Professor Niakan is Director of the Centre for Trophoblast Research, and Co-Chair of the Cambridge Reproduction Interdisciplinary Research Centre. She said: “I’m honoured by this tremendous recognition of our research, which has involved an entire team of dedicated and talented colleagues. I'm also very grateful to generous patient donors and collaborators who supported our research over many years. I look forward to contributing to EMBO's mission to promote international collaborations, support talented early career researchers and inform science policy.”. Professor Niakan's research focuses on the molecular mechanisms that regulate early human development. With her team she investigates mechanisms that are conserved and divergent using comparative embryology approaches. These insights are used to inform and expand the repertoire of human embryonic and extraembryonic stem cell models.

 

Professor Rawlins is Senior Group Leader at the Gurdon Institute and Professor of Developmental Physiology at PDN. On her election, she said: “I’m extremely grateful to my lab members, collaborators and mentors who have worked with me to develop the fun projects that are now being recognised by EMBO. It feels wonderful to be recognised by the European scientific community when I still feel like the ordinary kid from South Yorkshire, and it will be exciting to interact with other members.”. Professor Rawlins' research is focused on lung development and stem cells.

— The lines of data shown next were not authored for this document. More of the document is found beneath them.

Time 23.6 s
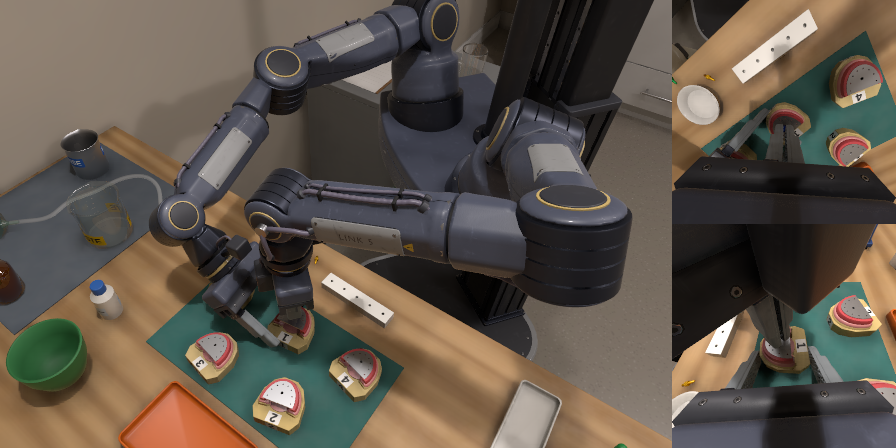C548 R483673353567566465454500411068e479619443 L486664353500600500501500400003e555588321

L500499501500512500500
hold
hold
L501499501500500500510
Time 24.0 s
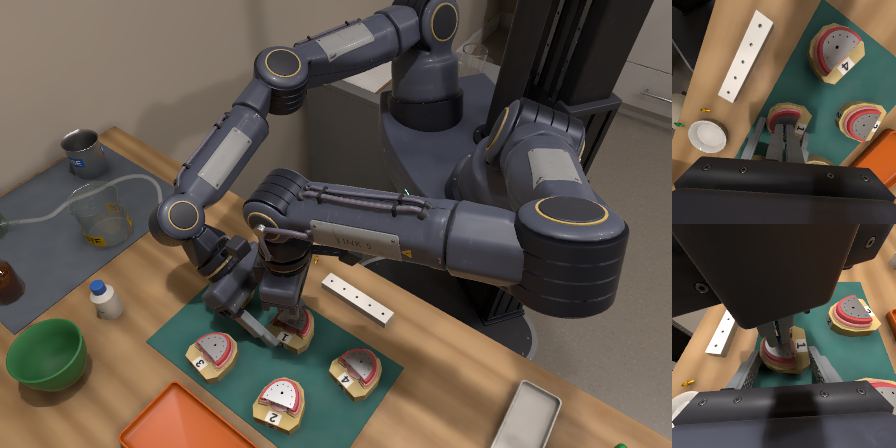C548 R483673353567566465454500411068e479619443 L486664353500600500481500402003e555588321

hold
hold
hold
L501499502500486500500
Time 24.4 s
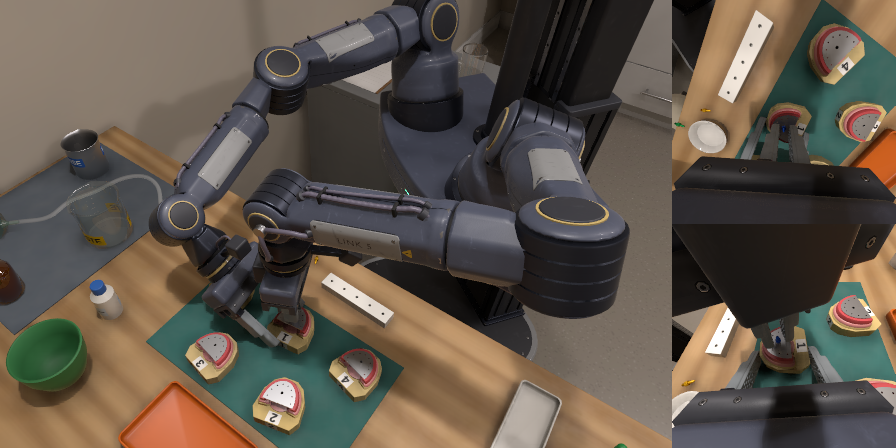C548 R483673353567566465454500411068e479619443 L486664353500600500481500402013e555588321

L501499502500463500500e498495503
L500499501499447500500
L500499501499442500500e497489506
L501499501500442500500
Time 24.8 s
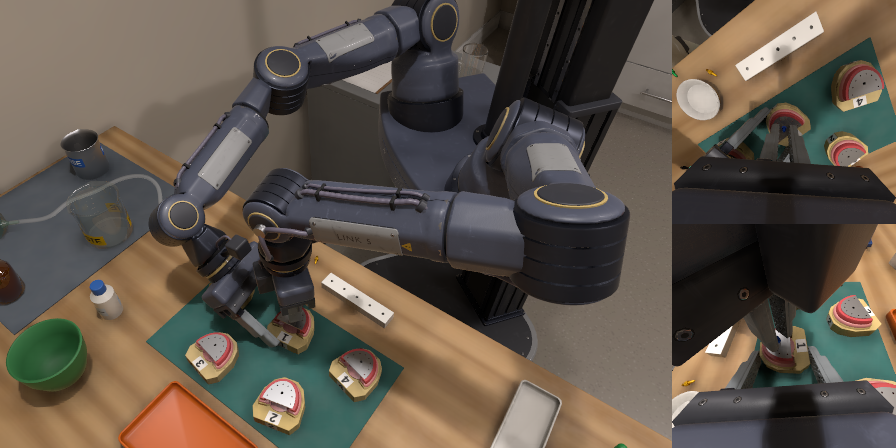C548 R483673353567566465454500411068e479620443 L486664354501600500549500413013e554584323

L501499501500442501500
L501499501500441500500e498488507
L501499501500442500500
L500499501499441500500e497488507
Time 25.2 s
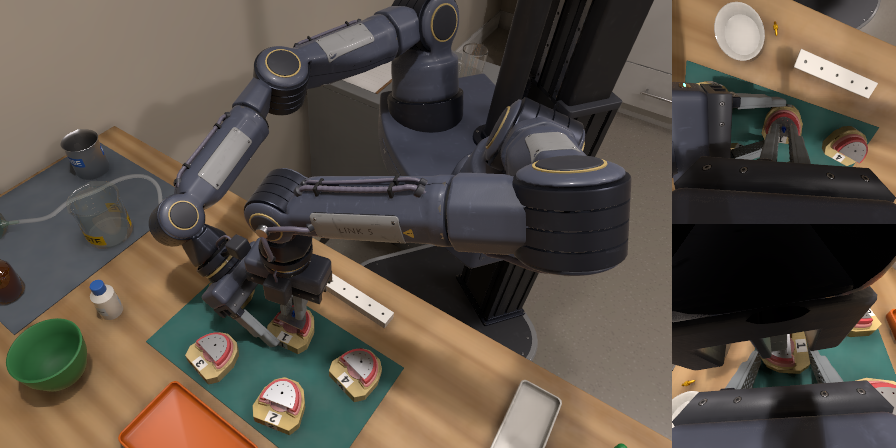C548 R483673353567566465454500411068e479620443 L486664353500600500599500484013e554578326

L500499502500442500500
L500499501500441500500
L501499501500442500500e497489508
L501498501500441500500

Her lab has developed human lung models that can be grown in a dish, and a series of tools to genetically manipulate them, allowing the fundamental mechanisms of human lung development to be investigated.

 

More than 2100 life scientists make up the Membership of EMBO, with 92 Nobel laureates among those who have previously been elected. EMBO Members guide the execution of the EMBO Programmes and activities, for example by evaluating funding applications, serving on EMBO Council and committees, and contributing to initiatives such as training, policy, outreach and mentorship. New members are nominated and elected by the existing EMBO Membership.

EMBO will formally welcome the new members at a meeting of the EMBO community between 29 October and 1 November 2024 in Heidelberg, Germany.